Paulo Coelho, o favorito
Dois livros que desapareceram há não muito tempo: um manual educacional ilustrado sobre sexo, e uma cópia de “Como Água para Chocolate”, romance da escritora mexicana Laura Esquivel sobre comida e amor numa tradicional família mexicana. E há perigos inerentes ao se aventurar nas terras que circundam La Gloria. Há dois anos, disse Soriano, ladrões o surpreenderam no cruzamento de um rio, descobriram que ele não carregava quase nenhum dinheiro e o amarraram a uma árvore. Roubaram um item de sua bolsa de livros: “Brida”, a história de uma garota irlandesa e sua busca por conhecimento, do romancista Paulo Coelho. “Por alguma razão, Paulo Coelho está no topo da lista de favoritos de todo mundo”, disse Soriano, escondendo um riso sob a sombra de seu sombrero vueltiao, o elaborado chapéu trançado popular no interior da Colômbia.
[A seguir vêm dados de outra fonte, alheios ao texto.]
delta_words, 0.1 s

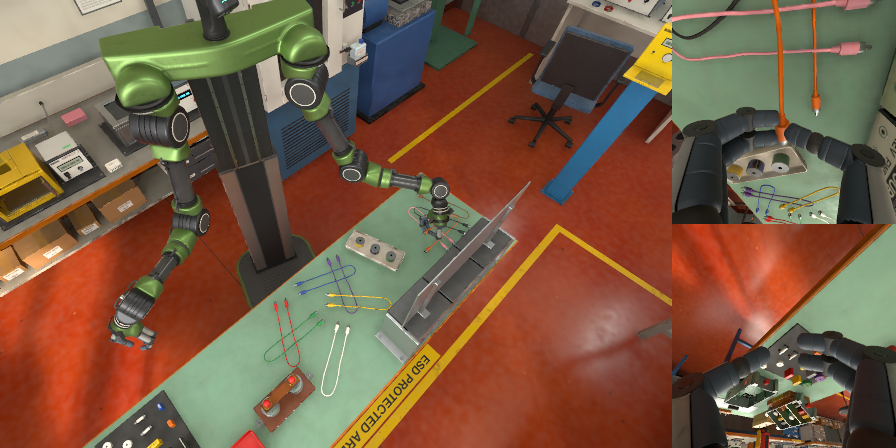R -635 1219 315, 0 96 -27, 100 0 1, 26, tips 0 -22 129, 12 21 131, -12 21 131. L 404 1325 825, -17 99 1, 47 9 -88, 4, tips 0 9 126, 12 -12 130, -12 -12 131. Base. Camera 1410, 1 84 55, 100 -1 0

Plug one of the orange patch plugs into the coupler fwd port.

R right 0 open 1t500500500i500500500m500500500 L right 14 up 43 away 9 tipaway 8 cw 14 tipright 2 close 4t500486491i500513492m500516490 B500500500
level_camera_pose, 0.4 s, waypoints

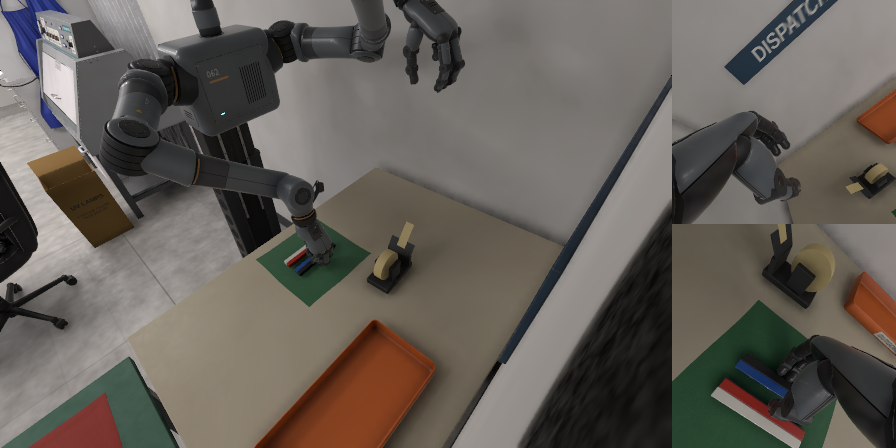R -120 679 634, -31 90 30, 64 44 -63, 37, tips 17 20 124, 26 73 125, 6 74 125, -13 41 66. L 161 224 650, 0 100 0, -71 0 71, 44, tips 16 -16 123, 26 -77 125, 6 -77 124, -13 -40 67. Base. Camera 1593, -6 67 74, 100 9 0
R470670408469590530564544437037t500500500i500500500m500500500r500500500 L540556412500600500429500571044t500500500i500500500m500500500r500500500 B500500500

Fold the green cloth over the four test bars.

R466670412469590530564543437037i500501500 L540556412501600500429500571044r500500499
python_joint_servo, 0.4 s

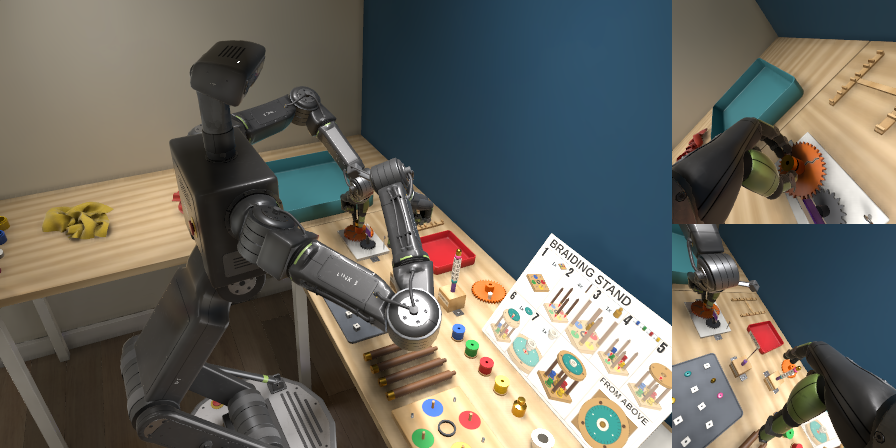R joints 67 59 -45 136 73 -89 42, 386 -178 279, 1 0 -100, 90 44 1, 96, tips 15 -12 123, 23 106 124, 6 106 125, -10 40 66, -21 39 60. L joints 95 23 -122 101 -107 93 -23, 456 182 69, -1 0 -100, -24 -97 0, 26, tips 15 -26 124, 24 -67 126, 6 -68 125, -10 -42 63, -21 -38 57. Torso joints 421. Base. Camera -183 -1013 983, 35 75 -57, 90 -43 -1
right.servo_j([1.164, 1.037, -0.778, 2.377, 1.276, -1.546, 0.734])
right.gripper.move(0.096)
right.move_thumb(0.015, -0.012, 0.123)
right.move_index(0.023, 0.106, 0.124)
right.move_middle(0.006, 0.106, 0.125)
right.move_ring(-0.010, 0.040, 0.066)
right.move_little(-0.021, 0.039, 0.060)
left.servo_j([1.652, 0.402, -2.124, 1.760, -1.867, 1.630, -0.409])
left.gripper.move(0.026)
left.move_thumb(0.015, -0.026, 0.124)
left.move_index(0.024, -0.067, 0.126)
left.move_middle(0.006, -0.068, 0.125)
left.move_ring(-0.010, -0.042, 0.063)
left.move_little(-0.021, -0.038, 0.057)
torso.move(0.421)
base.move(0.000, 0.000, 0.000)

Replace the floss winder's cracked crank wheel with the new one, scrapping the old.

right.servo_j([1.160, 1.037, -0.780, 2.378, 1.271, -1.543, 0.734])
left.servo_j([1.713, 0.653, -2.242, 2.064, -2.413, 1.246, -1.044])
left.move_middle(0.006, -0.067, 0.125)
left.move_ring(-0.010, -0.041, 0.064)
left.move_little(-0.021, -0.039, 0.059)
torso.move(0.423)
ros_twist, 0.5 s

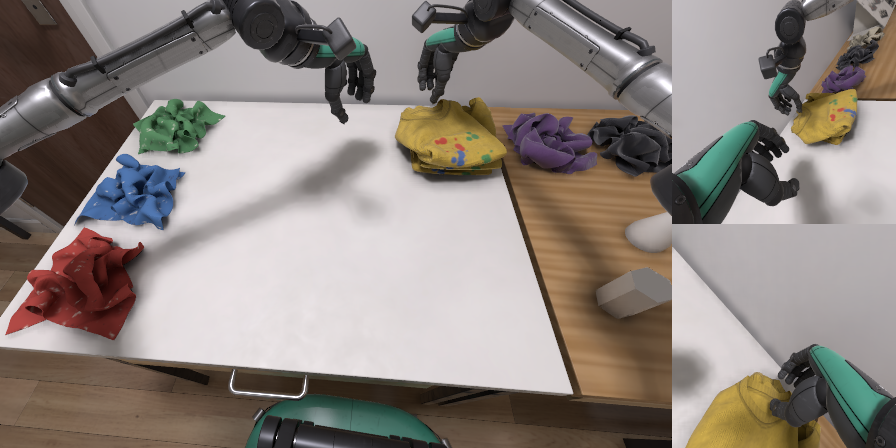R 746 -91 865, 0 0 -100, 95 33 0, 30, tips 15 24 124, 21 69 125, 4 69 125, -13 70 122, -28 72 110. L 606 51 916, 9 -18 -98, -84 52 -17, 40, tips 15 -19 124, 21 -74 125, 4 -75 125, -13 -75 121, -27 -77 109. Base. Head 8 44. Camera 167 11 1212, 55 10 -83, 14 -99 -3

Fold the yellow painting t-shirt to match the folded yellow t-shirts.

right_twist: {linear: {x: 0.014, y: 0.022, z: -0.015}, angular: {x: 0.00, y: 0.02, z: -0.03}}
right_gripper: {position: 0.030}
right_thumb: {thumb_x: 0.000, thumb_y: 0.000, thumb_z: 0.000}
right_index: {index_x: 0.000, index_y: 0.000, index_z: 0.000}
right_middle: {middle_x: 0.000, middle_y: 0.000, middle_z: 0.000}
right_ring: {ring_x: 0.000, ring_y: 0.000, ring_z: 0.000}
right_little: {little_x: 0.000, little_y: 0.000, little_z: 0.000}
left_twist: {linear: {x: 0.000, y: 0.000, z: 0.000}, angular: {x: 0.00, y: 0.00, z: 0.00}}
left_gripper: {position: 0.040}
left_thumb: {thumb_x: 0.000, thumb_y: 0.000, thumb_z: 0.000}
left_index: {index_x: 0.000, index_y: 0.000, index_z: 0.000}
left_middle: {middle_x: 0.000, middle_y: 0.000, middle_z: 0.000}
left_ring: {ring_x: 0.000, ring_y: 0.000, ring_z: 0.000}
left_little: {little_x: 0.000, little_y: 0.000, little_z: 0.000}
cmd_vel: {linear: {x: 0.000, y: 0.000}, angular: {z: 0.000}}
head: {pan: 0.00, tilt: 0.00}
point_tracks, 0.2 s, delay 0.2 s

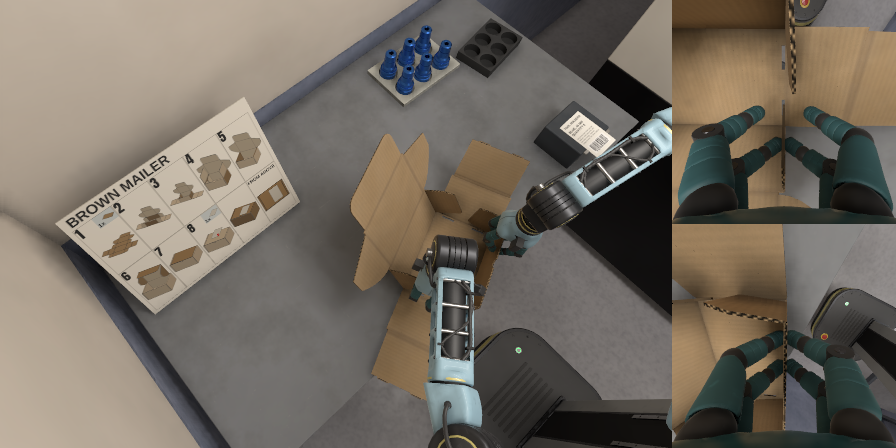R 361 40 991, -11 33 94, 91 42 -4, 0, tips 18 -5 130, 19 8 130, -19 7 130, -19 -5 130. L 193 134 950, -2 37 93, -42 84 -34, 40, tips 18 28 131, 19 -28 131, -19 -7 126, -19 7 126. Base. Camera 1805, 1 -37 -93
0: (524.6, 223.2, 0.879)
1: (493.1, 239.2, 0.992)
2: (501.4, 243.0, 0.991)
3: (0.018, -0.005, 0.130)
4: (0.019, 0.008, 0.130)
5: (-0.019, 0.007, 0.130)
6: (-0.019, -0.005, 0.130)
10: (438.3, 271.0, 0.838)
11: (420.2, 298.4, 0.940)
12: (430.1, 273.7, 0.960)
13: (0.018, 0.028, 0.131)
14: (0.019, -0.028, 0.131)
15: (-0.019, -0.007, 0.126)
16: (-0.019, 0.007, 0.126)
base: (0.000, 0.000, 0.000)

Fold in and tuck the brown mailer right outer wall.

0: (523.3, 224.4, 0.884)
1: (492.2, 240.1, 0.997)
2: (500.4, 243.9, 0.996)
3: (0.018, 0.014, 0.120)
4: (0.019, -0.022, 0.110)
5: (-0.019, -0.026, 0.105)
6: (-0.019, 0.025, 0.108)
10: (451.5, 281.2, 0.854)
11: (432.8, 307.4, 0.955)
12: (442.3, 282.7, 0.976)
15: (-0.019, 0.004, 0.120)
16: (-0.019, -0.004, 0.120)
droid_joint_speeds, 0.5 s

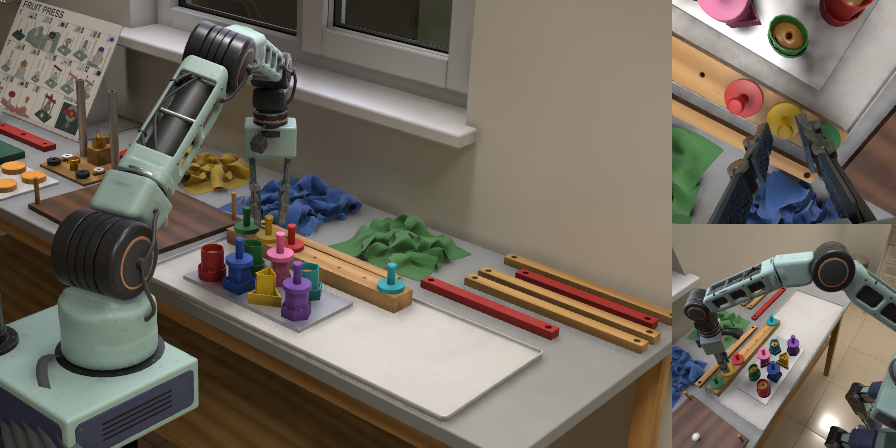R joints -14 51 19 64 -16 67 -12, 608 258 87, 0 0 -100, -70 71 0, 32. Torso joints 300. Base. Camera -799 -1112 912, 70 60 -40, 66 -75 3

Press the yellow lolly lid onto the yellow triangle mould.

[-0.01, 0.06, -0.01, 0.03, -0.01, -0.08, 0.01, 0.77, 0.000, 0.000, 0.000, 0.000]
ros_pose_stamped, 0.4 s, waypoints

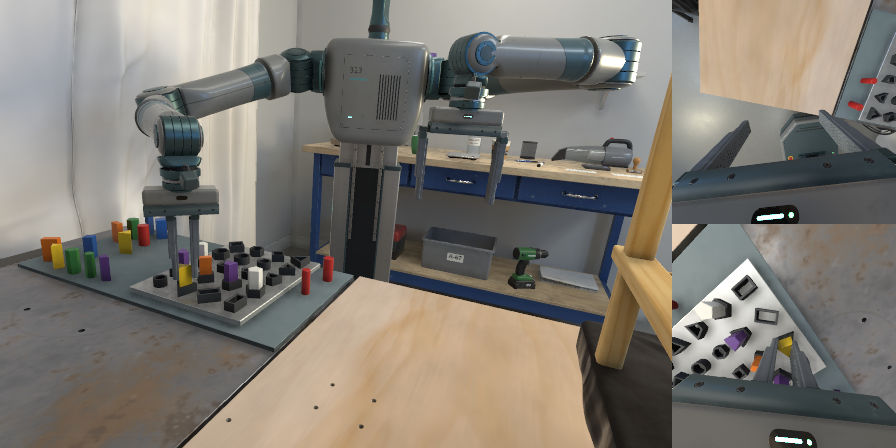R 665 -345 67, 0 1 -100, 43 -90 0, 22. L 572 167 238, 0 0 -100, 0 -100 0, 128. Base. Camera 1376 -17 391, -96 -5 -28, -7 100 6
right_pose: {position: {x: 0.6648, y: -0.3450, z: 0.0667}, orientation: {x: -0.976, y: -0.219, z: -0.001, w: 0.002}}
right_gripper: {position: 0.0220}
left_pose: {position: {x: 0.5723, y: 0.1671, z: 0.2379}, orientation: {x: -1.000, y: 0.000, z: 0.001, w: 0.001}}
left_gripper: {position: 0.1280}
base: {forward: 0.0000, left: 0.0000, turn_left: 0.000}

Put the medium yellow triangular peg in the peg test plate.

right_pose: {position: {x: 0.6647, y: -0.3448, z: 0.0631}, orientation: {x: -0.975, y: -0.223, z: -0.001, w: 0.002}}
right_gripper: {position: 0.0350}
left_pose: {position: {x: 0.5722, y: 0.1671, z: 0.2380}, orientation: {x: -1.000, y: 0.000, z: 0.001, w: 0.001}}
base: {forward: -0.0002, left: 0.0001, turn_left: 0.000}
Numa viagem neste mês pelas irregulares montanhas, onde cerca de 300 pessoas emprestam regularmente seus livros, ele relembrou uma visita à Biblioteca Nacional na capital, Bogotá, onde ficou impressionado com a imensa coleção do edifício e sua arquitetura Art Deco. “Me senti tão medíocre em Bogotá”, disse Sorano. “Meu lugar é aqui.” Por vezes, nas remotas paisagens pontilhadas por árvores guayacán, era duro dizer quem estava no comando, homem ou animal. Numa ocasião, Soriano perdeu sua paciência, tentando persuadir seus teimosos burros a atravessar um riacho. Ainda assim, fica muito claro por que Soriano faz o que faz. Na vila de El Brasil, Ingrid Ospina, 18 anos, folheava uma cópia de “Margarita”, o clássico livro de poesia de Rubén Darío da Nicarágua, quando começou a ler em voz alta. Ela foi além de onde estão os céus e disse à lua, au revoir. Que travessa ter voado tão longe sem a permissão de Papai.“Isso é tão lindo, professor”, disse Ospina. “Quando você volta?”